It doesn’t really work that way, though, does it? Bucky cuts his hair, Steve notices when he takes his hard hat off some days later. Bucky rumbles a laugh, half mocking but not without fondness, when Steve forgets to put some sunscreen and gets his nose sunburnt. It’s itchy and red for a week and when they share a beer after their afternoon shift, in yet another unsanitary bar selling beer cut with water it’s so thin, Bucky pokes his nose.

Steve’s heart stops and starts. He should say something, but he doesn’t. Bucky seems to work on some of his words.

But neither say anything out of the ordinary. They end up talking shop, joking about Steve’s sunburn and the glove Bucky lost in the cement as it was poured for the first layer of foundations.

A week later, Steve is still wishing for life to envelop him back into numbness. Bucky is out with some part of the crew, because he’s been socialising more, Steve noticed. Sometimes, Steve will drink his coffee in the morning as people trickle in through the big gate, and Bucky will be there, amidst the others. He used to come alone, go alone, barely grunt to anybody, go through the day.
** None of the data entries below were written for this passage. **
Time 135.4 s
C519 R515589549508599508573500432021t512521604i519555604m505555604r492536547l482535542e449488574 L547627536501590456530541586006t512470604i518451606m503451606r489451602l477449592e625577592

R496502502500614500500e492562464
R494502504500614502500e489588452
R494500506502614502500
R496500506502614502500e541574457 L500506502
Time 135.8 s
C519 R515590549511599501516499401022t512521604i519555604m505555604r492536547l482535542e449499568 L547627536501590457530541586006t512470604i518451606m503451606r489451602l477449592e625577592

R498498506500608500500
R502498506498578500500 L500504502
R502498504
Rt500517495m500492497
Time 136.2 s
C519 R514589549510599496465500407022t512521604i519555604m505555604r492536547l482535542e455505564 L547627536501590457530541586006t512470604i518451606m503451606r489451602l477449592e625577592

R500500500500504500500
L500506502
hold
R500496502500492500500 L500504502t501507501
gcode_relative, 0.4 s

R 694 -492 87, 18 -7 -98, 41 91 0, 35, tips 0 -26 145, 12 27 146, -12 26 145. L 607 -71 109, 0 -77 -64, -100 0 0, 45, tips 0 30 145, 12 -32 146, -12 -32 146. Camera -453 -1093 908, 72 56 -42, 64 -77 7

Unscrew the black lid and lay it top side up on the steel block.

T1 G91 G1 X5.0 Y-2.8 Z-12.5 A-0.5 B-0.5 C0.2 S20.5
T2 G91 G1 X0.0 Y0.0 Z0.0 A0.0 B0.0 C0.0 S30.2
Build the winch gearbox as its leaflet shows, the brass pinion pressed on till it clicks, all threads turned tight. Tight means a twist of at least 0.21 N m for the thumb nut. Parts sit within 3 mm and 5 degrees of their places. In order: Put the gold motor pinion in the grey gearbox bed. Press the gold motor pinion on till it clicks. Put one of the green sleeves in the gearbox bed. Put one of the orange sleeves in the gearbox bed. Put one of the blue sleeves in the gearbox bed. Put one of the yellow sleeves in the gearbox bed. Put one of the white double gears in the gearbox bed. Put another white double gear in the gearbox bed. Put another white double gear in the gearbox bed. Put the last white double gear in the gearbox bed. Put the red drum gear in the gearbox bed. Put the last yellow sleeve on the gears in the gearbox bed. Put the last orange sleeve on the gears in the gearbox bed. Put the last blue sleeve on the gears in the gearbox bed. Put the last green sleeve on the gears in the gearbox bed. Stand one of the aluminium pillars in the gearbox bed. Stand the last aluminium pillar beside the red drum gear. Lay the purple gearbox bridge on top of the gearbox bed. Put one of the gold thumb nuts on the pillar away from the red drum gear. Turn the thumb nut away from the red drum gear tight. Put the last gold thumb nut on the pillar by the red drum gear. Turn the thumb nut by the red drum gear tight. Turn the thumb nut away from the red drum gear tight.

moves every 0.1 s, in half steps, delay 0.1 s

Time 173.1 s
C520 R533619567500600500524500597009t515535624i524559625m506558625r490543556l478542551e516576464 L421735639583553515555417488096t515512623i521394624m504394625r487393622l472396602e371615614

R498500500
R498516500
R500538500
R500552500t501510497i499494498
Steve used to do that too.

So it’s a week later and Steve isn’t panicking, but he is lost in the sea of his own thoughts, big roiling waves of a tempest of his own making. He entered a random bar, didn’t want to go home alone, but didn’t want to intrude on the guys’ night out.

He’s alone at the bar until he’s not. Steve isn’t sure what goes on, but the man next to him — black, beefy, on the younger side of thirty, there a bit of a tattoo peeking from under his tight T-shirt — ends up sharing a beer with Steve. They order at the same time, both sounding dead tired, and that makes the bartender laugh at them, so Sam and Steve exchange names, shoot the shit for a short while.
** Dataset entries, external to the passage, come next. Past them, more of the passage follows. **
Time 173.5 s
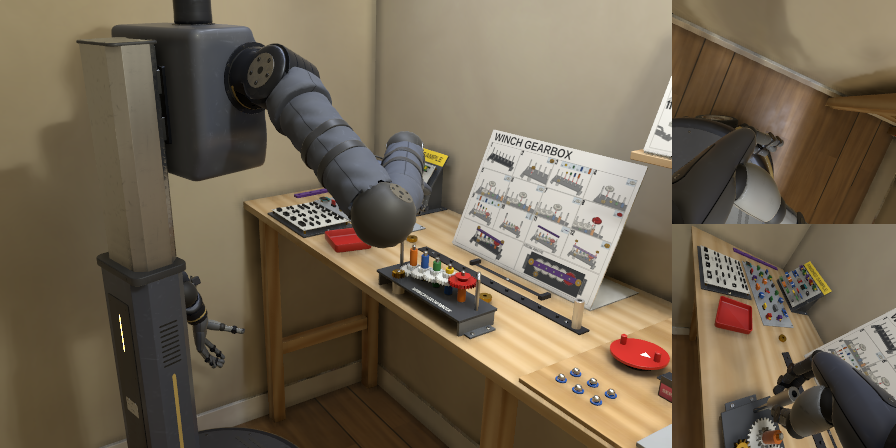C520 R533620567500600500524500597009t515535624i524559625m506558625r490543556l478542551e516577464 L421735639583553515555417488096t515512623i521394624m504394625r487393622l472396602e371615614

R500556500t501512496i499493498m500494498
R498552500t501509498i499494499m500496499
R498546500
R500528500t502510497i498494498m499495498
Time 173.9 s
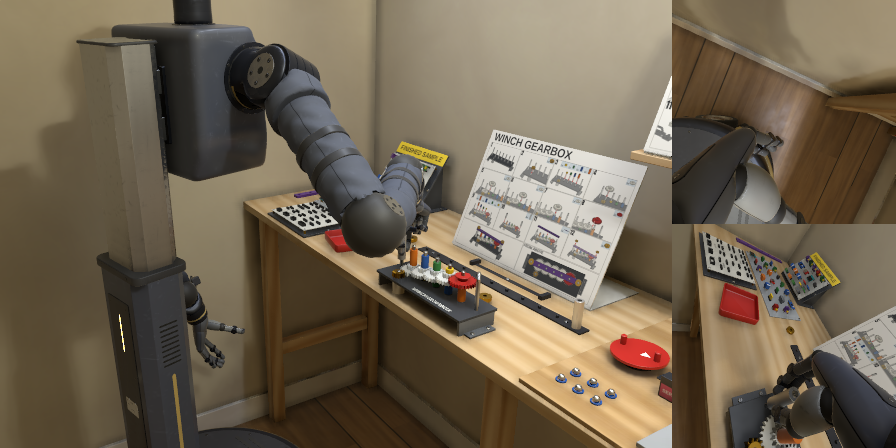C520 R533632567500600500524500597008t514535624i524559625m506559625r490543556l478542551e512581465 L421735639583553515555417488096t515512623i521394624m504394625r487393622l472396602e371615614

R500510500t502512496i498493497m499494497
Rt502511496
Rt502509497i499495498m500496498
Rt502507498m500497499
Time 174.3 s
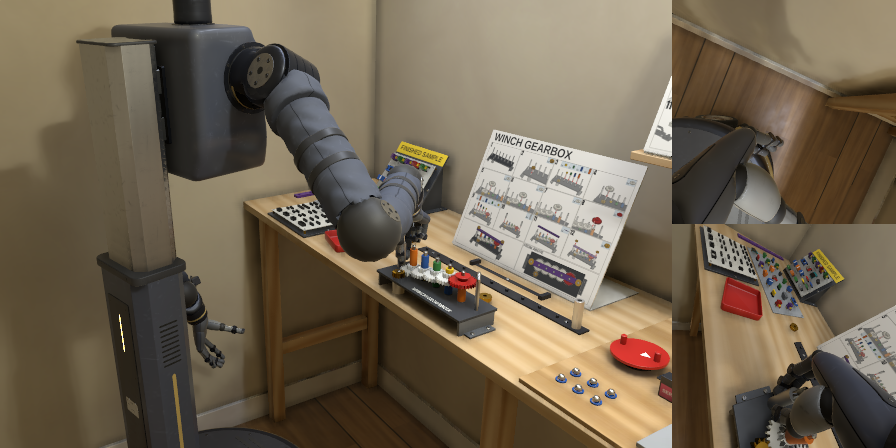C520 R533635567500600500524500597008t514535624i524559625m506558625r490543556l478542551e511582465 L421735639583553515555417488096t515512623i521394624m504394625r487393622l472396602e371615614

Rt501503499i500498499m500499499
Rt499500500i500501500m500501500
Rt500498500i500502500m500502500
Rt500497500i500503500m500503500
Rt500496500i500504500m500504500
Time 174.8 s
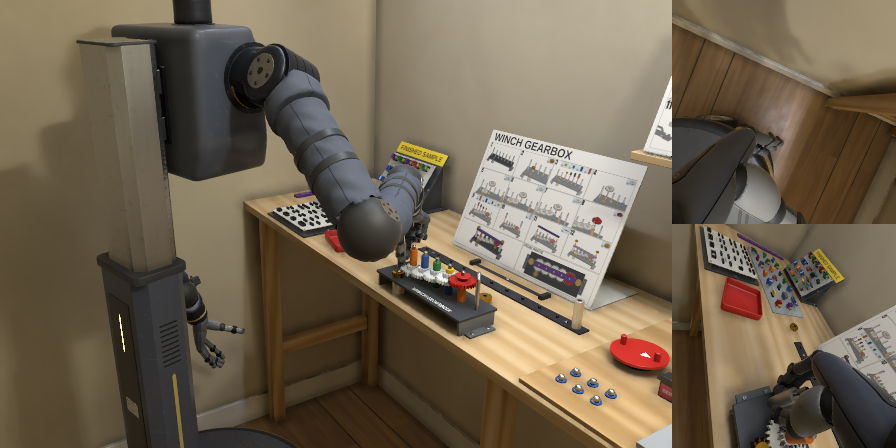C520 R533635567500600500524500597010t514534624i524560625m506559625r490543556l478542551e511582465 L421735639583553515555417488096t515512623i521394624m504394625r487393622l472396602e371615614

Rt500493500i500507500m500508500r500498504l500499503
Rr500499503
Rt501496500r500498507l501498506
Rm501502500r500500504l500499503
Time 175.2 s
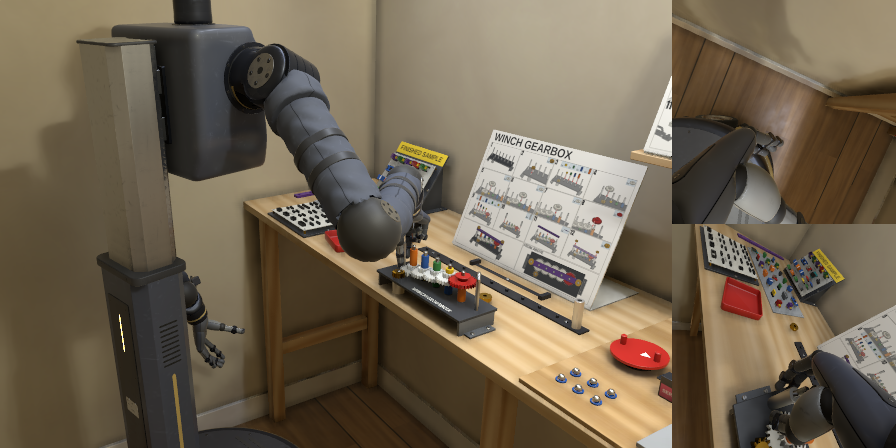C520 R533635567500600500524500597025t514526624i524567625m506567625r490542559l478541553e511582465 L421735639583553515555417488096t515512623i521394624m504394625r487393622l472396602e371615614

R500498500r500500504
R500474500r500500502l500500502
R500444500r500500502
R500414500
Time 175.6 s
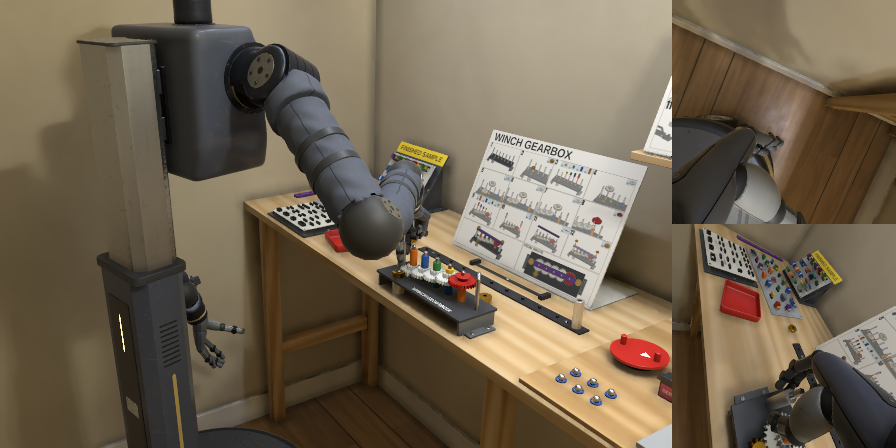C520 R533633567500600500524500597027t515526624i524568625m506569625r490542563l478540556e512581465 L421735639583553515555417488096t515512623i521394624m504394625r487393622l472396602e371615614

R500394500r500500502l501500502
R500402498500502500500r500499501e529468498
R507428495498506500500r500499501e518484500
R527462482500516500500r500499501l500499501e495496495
Sam has been in the military. He’s a therapist at the VA now. Steve nods at all appropriate times. Sam is here because he needed a drink after a harrowing day. Steve doesn’t know why he’s here.

He’s lonely.

“I’m lonely.”

It’s not a confession, although it’s an admission. He is lonely after all, he’s got Bucky, and not much else to look forward to.

As the night goes on, however, the conversation flows right, it flows okay. Sam doesn’t have a problem sharing that he was in the shitter after coming back from his tours. Steve is more closed off, he has less to share, and isn’t that a sad thing, really? His life, empty besides Bucky and work?

But Sam stays and they talk and it’s nice and maybe Steve still has some social skills. Sam gives him his number, says he was cool to hang out with.

“Even though I’m about fifteen years older than you?”

“You can be my token elderly friend,” Sam jokes. “Let me give you my number.”

“You want to give me your number? Why?” Steve frowns, as he pays for his beers, not tipsy, but affected by the drink, mellow.

Sam shrugs. “You look like you need someone to talk to, and even therapists need someone to talk to.”

And that’s that.

Steve stands outside the bar as Sam walks away, whistling. The night has fallen completely the dark outside stained by light pollution. Steve breathes in the city air, and thinks that…

Thinks that he’s just spent a whole night with another person and it felt good, it felt… good. He’s spent so much time with Bucky he forgot that first time they shared coffee and how it had felt like unthawing. The prickly discomfort of having to struggle for words, of interacting. The strange warmth of having someone caring enough about what you said to answer to you. Steve looks at his phone. He has one more number in there. Suddenly it’s not just Bucky (good) and Sharon (bad). The balance has tipped, and if it’s as easy as this, maybe he could…

Maybe he should…

Maybe he can live. Not just exist. Allow himself to feel, perhaps, perhaps.

Perhaps it’s time Steve stops questioning what’s going on. He didn’t at first and it felt great. He started questioning himself and it felt like shit. He should stop. He thumbs the keys of his phone wakes the screen up and taps on Bucky’s name. He feels a little bubbly, maybe it’s the beers, or it’s Sam, or it’s his resolution.

Hope you had a good night out.

They don’t text.

It was great. Dugan is a lightweight.

No more questions. No more questions during the days, when they share smiles, and they say hi, and they talk. No more questions as Steve closes up or calls for shift changes, as they store their hard hats, gloves, as they go to a bar, a diner or at Bucky’s flat, or at Steve’s house. No more questions, as they share space.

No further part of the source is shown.